Как устроен иммунитет
Об иммунной системе наш читатель знает все, что ему следует знать: это теперь проходят в средней школе. Исключение, возможно, составляет та прослойка населения, которая верит, что иммунитет можно «активировать» с помощью определенных брендов йогурта. В рамках компромисса между интересами этих двух групп вкратце (и с неизбежным элементом грубой профанации) напомним, как там все устроено.
Ключевой игрок — лимфоциты. В этих кровяных клетках происходят случайные перестройки особых генов, в результате чего в каждом лимфоците вырабатывается белок-иммуноглобулин, способный узнавать какую-то специфическую загогулину на других белковых молекулах. Когда такая загогулина — например, в составе оболочки зловредного вируса — появляется в поле зрения лимфоцита, он получает сигнал на размножение, производя множество потомков, готовых атаковать этот белок.
Проблема в том, что и сам человеческий организм — это совокупность десятков тысяч белков. Если дать лимфоцитам волю, они в считаные часы убьют собственного хозяина, атаковав его белки. На этот случай предусмотрен механизм, позволяющий отличать те белки, что подлежат атаке, от собственных белков-союзников. Финальный этап атаки лимфоцитов подчиняется принципу «все или ничего»: иммунная система, приняв решение о том, свой перед ней белок или чужой, либо бросает в бой все силы, либо поднимает белый флаг.
Этой точкой баланса управляет особый регуляторный механизм. Если немножко разладить его в одну сторону, организм начнет атаковать собственные клетки: это называется «аутоиммунными заболеваниями». Сдвиг в другую сторону — и организм беспомощен перед чужеродным вторжением.
Злокачественная опухоль — одно из самых опасных вторжений. Но беда в том, что опухоль состоит из собственных клеток организма, и в ней нет других белков, кроме тех, что закодированы в своем собственном геноме. Эволюция иммунной системы кое-как приспособила ее к тому, чтобы все же как-то убивать злокачественные клетки. Однако строгий механизм контроля все время ее одергивает: «Посмотри внимательно! Это же твой собственный белок!
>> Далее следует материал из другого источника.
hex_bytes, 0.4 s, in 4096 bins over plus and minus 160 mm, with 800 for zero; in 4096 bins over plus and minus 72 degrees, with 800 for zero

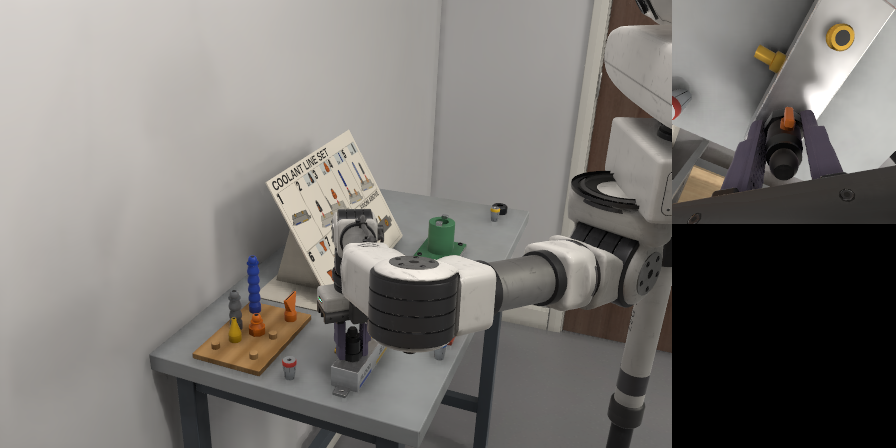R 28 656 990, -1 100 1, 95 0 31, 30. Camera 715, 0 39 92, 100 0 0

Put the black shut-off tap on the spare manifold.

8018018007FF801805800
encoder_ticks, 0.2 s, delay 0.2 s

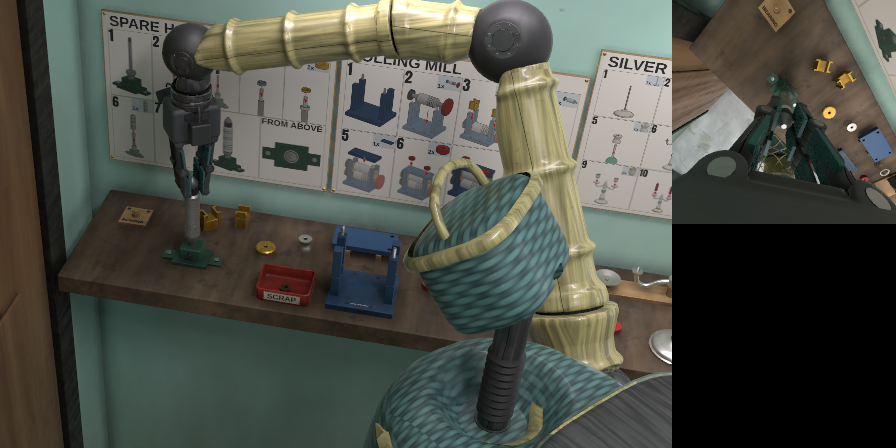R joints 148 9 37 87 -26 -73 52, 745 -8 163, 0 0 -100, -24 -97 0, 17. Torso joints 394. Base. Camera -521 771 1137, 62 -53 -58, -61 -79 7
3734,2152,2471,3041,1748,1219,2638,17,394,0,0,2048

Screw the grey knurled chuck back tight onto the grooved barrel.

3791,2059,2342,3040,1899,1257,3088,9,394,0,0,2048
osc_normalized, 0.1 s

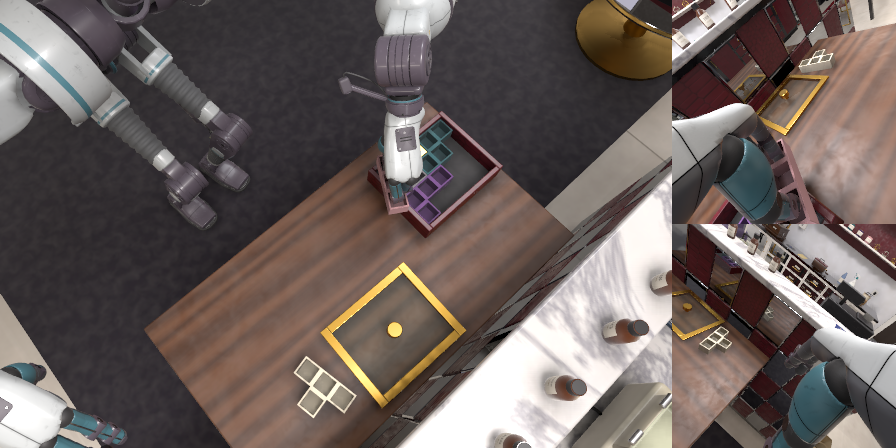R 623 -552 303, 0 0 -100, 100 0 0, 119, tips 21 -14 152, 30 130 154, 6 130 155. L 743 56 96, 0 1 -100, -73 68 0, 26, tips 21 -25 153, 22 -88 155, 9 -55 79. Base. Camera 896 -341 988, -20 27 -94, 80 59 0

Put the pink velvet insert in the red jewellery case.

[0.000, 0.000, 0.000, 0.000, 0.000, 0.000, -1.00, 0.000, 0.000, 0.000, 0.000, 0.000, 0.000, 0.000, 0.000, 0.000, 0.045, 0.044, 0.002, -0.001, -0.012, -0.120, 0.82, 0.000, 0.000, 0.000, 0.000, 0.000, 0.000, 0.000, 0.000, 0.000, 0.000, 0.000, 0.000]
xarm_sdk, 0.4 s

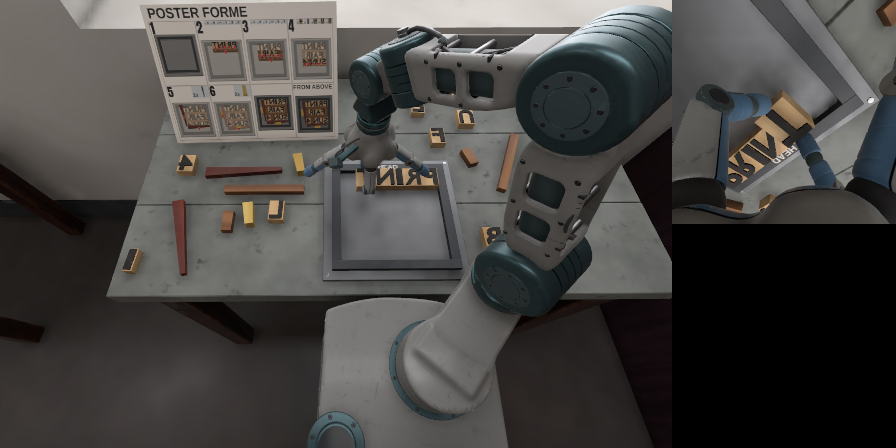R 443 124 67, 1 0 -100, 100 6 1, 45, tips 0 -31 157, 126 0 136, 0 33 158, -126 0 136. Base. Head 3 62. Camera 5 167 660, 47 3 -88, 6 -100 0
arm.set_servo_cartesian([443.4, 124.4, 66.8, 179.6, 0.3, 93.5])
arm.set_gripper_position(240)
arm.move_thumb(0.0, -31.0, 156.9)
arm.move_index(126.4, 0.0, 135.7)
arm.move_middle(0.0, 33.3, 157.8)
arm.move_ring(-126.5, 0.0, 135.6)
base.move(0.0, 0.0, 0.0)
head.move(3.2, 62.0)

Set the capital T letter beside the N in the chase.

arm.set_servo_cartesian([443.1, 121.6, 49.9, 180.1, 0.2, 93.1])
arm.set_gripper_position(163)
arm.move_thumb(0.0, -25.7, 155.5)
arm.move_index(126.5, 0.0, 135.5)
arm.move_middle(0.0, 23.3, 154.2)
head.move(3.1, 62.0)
Ты действительно настолько его ненавидишь?»
Тем не менее иммунной системе можно помочь — подтолкнуть ее к правильному выбору, слегка подрегулировать контрольные механизмы в сторону чуть меньшей толерантности, чуть большей ксенофобии. На этой идее и основаны методы иммунотерапии рака, которые начали развиваться в начале этого столетия.
Нобелевский прорыв
Несмотря на исключительную важность проблемы рака для человечества и потраченные на эту проблему миллиарды, за победы в этой борьбе присуждено не так уж много Нобелевских премий. За вычетом тех, которыми были отмечены открытия по вирусной природе некоторых онкозаболеваний, их было всего три. Две из них присуждены за последнее десятилетие, и обе — за разные варианты иммунотерапии.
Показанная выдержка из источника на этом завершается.